Terapias farmacológicas com ‘multi-agonistas’ baseados em incretina estão avançando rapidamente no cenário terapêutico para obesidade. A perda de massa muscular esquelética com esses potentes agentes de perda de peso está surgindo como um possível efeito colateral. Portanto, é importante determinar se os multi-agonistas aumentam o risco de sarcopenia em pacientes suscetíveis.
Ao longo da última década, a farmacoterapia baseada em incretinas — especificamente, a classe de agonistas do receptor de peptídeo 1 semelhante ao glucagon (GLP-1R) e sucessores multi-agonistas — gerou grande entusiasmo no campo da obesidade. Esses agentes são geralmente baseados na ação comprovada do GLP-1R para suprimir o apetite e reduzir a ingestão alimentar.
Outras ações agonistas em receptores relacionados, incluindo o receptor do peptídeo insulinotrópico dependente de glicose (GIPR), o receptor de glucagon (GCGR) e o receptor de amilina, promovem efeitos sinérgicos, como melhora na supressão do apetite, aumento do gasto energético e da lipólise hepática.
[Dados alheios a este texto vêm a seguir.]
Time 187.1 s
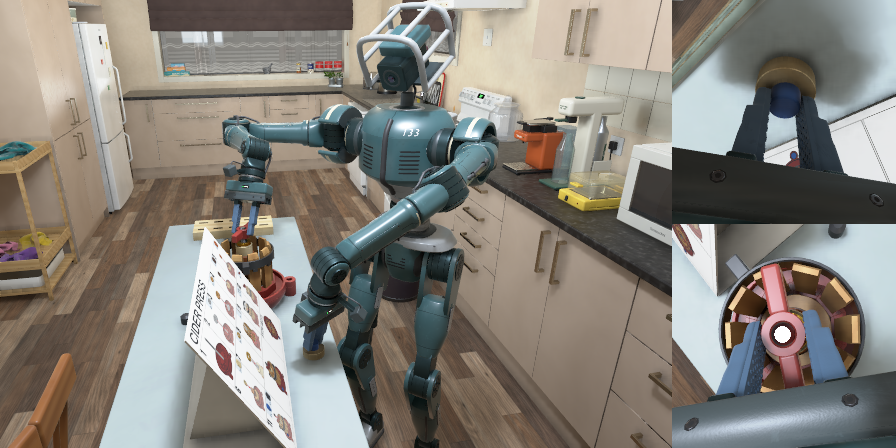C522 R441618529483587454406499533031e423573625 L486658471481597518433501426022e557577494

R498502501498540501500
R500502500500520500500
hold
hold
Potentes candidatos a fármacos multi-agonistas baseados em incretinas estão agora sendo desenvolvidos rapidamente em várias linhas de desenvolvimento de medicamentos. Modulando várias vias de balanço energético, esses agentes podem reduzir o peso corporal total em 10–25%, o que rivaliza com os resultados alcançados por intervenções cirúrgicas. Porém, a preservação da massa muscular esquelética durante o tratamento para perda de peso está se tornando uma consideração importante no desenvolvimento desses medicamentos.
Compreendendo cerca de 40% do peso corporal total, o músculo esquelético desempenha muitas funções, incluindo locomoção, manutenção da postura e equilíbrio, respiração e papéis metabólicos essenciais, como armazenamento de nutrientes, metabolismo energético e produção de calor. A contribuição do músculo esquelético para o gasto energético é, portanto, importante para promover a perda de peso sustentável.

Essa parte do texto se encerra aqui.